Claim Set Mapping: Which Clauses Control Which Design Decisions

Key Takeaways

• US 8,242,104 is a broad chemical-genus patent anchored by claim 1’s Markush definitions of Z1-Z4, R1-R4, and A, and it explicitly includes stereoisomers, geometric isomers, tautomers, and salts.
• Dependent claims further signal the relevant sub-genuses using specific Z patterns and constraining R selections (notably R2-R3 classes and A=—C(═O)NR5R6 type tails).
• Landscape impact is driven by the claim-1 “formula boundary” and the inclusive A definition, not by the large list of named examples.
• The patent also extends to pharmaceutical compositions, processes, and kits for breast cancer, and includes optional combinations with other therapeutic agent categories.

FAQs

1) Does US 8,242,104 primarily protect individual molecules or a chemical class?
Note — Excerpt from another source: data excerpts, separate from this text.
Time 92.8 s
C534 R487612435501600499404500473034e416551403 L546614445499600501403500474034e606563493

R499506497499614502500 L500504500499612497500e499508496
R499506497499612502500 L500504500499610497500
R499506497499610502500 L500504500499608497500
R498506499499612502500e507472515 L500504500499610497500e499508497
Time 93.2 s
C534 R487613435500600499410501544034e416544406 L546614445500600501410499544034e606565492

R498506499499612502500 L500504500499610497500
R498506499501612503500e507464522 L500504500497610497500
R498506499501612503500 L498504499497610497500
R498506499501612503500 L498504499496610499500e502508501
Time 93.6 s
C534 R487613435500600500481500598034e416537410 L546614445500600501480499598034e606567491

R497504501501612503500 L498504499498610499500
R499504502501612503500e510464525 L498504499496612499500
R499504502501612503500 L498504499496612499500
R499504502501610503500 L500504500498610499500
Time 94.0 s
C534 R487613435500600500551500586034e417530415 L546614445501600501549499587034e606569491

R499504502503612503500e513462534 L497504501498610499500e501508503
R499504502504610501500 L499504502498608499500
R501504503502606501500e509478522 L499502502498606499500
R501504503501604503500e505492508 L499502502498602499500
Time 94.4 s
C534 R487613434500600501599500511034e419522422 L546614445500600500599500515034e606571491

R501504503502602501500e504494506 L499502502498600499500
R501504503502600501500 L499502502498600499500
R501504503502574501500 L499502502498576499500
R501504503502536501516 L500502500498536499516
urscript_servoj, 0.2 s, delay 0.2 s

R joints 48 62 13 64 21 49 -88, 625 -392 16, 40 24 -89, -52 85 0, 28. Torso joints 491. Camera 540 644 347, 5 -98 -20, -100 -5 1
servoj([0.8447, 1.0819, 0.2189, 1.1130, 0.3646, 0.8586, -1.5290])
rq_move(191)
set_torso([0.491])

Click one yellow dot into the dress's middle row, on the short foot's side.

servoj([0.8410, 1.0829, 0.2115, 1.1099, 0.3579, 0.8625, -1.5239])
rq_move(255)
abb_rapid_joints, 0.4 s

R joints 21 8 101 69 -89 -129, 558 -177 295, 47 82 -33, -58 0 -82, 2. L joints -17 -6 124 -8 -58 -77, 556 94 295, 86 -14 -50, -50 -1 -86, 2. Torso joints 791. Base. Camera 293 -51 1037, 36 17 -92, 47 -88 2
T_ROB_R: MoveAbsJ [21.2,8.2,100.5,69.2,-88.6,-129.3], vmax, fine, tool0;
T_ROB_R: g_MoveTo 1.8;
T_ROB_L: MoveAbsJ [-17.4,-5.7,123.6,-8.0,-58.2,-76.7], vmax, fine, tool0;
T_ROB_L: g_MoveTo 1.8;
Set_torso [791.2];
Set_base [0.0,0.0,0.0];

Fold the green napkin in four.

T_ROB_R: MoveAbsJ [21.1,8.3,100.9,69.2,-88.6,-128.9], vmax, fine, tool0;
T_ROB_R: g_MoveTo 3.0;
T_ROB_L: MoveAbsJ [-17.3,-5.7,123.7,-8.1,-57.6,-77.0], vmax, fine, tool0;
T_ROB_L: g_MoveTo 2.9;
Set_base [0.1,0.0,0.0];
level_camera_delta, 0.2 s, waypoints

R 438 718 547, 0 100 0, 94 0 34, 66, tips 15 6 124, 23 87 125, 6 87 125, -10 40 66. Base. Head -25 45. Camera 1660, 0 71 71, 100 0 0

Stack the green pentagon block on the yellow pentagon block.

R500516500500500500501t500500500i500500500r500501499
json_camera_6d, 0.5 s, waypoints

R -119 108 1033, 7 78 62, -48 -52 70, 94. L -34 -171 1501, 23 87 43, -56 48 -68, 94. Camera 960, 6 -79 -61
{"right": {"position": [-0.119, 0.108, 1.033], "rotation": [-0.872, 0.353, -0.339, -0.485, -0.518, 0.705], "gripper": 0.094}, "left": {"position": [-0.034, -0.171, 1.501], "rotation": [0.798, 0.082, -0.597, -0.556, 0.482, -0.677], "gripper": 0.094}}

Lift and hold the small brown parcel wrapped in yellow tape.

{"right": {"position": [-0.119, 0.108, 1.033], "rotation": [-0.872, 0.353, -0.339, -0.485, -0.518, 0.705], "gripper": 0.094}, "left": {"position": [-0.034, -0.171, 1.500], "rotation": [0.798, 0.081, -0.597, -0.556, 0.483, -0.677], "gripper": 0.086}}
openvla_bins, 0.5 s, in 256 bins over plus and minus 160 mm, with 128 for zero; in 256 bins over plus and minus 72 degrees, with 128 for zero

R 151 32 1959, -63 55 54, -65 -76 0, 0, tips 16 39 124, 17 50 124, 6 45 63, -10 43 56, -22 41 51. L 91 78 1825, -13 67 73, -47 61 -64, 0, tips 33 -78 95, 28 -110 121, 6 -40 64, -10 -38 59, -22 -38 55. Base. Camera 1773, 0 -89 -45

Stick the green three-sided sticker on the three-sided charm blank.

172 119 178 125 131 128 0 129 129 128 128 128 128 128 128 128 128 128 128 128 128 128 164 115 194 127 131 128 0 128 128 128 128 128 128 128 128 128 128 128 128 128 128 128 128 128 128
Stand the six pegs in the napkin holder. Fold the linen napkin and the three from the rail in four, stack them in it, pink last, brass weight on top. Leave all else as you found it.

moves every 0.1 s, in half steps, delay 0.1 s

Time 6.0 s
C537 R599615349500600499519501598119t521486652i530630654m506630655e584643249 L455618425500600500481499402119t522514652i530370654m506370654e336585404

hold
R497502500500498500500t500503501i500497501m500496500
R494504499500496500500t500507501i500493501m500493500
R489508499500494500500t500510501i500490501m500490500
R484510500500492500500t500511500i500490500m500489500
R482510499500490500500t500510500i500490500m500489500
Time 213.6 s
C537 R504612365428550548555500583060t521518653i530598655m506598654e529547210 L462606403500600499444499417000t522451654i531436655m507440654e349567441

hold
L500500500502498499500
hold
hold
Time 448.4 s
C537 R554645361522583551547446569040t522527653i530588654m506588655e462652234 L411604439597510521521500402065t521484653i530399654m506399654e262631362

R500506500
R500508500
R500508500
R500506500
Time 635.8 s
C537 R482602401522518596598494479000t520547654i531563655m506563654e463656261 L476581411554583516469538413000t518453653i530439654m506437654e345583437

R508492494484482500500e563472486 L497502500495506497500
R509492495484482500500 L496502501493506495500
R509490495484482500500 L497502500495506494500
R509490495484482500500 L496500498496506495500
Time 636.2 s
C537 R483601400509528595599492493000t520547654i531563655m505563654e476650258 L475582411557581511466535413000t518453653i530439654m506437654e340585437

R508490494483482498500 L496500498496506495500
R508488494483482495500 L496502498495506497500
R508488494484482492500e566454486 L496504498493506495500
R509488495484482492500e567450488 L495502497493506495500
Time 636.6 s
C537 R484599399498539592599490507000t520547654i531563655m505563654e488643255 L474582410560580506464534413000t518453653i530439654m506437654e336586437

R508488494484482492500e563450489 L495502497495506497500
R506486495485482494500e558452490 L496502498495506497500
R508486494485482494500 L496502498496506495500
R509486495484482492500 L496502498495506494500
It protects a chemical class/genus in claim 1 via Markush-style definitions, with dependent claims and numerous examples illustrating covered compounds.

2) What is the most important structural feature to analyze for FTO?

The claim-1 structural constraints tied to Z1-Z4 and the A group selection, since these govern whether a competitor structure fits the defined formula.

3) Are stereoisomers and salts covered?

Yes. Claim 1 explicitly covers stereoisomers, geometric isomers, tautomers, and pharmaceutically acceptable salts.

4) Do the named compounds in dependent claims limit the patent’s coverage?

No. Dependent examples do not narrow claim 1; they provide evidence of what the genus was designed to include. Scope is governed by claim 1.

5) Does the patent extend beyond compounds to formulations and treatment kits?

Yes. It includes claims to pharmaceutical compositions, processes, and a kit for therapeutic treatment of breast cancer.

References

[1] US Patent 8,242,104. (n.d.). United States Patent and Trademark Office (USPTO) patent document.